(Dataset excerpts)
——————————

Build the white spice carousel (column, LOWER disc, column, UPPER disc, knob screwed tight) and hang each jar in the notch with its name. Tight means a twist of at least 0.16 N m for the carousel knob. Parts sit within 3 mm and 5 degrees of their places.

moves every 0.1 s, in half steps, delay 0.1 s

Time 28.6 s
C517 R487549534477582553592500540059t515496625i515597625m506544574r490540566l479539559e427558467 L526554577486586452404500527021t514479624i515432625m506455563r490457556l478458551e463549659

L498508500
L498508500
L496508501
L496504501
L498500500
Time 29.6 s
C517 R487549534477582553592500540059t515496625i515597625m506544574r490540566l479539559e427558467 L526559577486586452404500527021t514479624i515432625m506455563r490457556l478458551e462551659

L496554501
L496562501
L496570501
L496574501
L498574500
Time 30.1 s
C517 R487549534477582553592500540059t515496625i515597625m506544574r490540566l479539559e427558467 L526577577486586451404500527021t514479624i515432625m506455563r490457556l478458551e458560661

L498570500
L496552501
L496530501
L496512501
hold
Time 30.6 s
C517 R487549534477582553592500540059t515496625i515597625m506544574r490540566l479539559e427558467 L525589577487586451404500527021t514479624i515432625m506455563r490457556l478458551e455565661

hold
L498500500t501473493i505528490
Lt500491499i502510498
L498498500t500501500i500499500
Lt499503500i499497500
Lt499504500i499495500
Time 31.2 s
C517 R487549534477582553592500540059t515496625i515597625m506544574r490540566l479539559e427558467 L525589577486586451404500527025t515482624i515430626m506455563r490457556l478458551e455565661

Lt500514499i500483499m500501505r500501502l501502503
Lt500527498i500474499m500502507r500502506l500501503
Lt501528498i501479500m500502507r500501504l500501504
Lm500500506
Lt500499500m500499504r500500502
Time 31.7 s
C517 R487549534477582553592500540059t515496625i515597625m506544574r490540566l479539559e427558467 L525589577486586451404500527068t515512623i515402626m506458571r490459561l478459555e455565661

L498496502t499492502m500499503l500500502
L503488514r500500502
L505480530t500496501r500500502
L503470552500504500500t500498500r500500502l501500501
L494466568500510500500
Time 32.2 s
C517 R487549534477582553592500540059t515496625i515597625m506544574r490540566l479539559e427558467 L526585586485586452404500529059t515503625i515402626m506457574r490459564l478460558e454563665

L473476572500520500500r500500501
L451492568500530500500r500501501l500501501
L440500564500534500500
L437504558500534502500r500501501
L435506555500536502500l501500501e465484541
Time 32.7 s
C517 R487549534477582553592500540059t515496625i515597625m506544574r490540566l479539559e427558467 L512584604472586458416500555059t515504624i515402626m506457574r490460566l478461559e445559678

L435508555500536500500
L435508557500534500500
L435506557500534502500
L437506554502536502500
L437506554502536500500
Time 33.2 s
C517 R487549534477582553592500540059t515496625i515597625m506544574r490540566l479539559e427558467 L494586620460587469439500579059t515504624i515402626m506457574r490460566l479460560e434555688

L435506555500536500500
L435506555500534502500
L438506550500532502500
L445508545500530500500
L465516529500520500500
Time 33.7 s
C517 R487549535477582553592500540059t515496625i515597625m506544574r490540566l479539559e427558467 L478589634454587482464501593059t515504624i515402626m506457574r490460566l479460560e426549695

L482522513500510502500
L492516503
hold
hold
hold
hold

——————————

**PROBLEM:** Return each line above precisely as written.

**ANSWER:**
Build the white spice carousel (column, LOWER disc, column, UPPER disc, knob screwed tight) and hang each jar in the notch with its name. Tight means a twist of at least 0.16 N m for the carousel knob. Parts sit within 3 mm and 5 degrees of their places.

moves every 0.1 s, in half steps, delay 0.1 s

Time 28.6 s
C517 R487549534477582553592500540059t515496625i515597625m506544574r490540566l479539559e427558467 L526554577486586452404500527021t514479624i515432625m506455563r490457556l478458551e463549659

L498508500
L498508500
L496508501
L496504501
L498500500
Time 29.6 s
C517 R487549534477582553592500540059t515496625i515597625m506544574r490540566l479539559e427558467 L526559577486586452404500527021t514479624i515432625m506455563r490457556l478458551e462551659

L496554501
L496562501
L496570501
L496574501
L498574500
Time 30.1 s
C517 R487549534477582553592500540059t515496625i515597625m506544574r490540566l479539559e427558467 L526577577486586451404500527021t514479624i515432625m506455563r490457556l478458551e458560661

L498570500
L496552501
L496530501
L496512501
hold
Time 30.6 s
C517 R487549534477582553592500540059t515496625i515597625m506544574r490540566l479539559e427558467 L525589577487586451404500527021t514479624i515432625m506455563r490457556l478458551e455565661

hold
L498500500t501473493i505528490
Lt500491499i502510498
L498498500t500501500i500499500
Lt499503500i499497500
Lt499504500i499495500
Time 31.2 s
C517 R487549534477582553592500540059t515496625i515597625m506544574r490540566l479539559e427558467 L525589577486586451404500527025t515482624i515430626m506455563r490457556l478458551e455565661

Lt500514499i500483499m500501505r500501502l501502503
Lt500527498i500474499m500502507r500502506l500501503
Lt501528498i501479500m500502507r500501504l500501504
Lm500500506
Lt500499500m500499504r500500502
Time 31.7 s
C517 R487549534477582553592500540059t515496625i515597625m506544574r490540566l479539559e427558467 L525589577486586451404500527068t515512623i515402626m506458571r490459561l478459555e455565661

L498496502t499492502m500499503l500500502
L503488514r500500502
L505480530t500496501r500500502
L503470552500504500500t500498500r500500502l501500501
L494466568500510500500
Time 32.2 s
C517 R487549534477582553592500540059t515496625i515597625m506544574r490540566l479539559e427558467 L526585586485586452404500529059t515503625i515402626m506457574r490459564l478460558e454563665

L473476572500520500500r500500501
L451492568500530500500r500501501l500501501
L440500564500534500500
L437504558500534502500r500501501
L435506555500536502500l501500501e465484541
Time 32.7 s
C517 R487549534477582553592500540059t515496625i515597625m506544574r490540566l479539559e427558467 L512584604472586458416500555059t515504624i515402626m506457574r490460566l478461559e445559678

L435508555500536500500
L435508557500534500500
L435506557500534502500
L437506554502536502500
L437506554502536500500
Time 33.2 s
C517 R487549534477582553592500540059t515496625i515597625m506544574r490540566l479539559e427558467 L494586620460587469439500579059t515504624i515402626m506457574r490460566l479460560e434555688

L435506555500536500500
L435506555500534502500
L438506550500532502500
L445508545500530500500
L465516529500520500500
Time 33.7 s
C517 R487549535477582553592500540059t515496625i515597625m506544574r490540566l479539559e427558467 L478589634454587482464501593059t515504624i515402626m506457574r490460566l479460560e426549695

L482522513500510502500
L492516503
hold
hold
hold
hold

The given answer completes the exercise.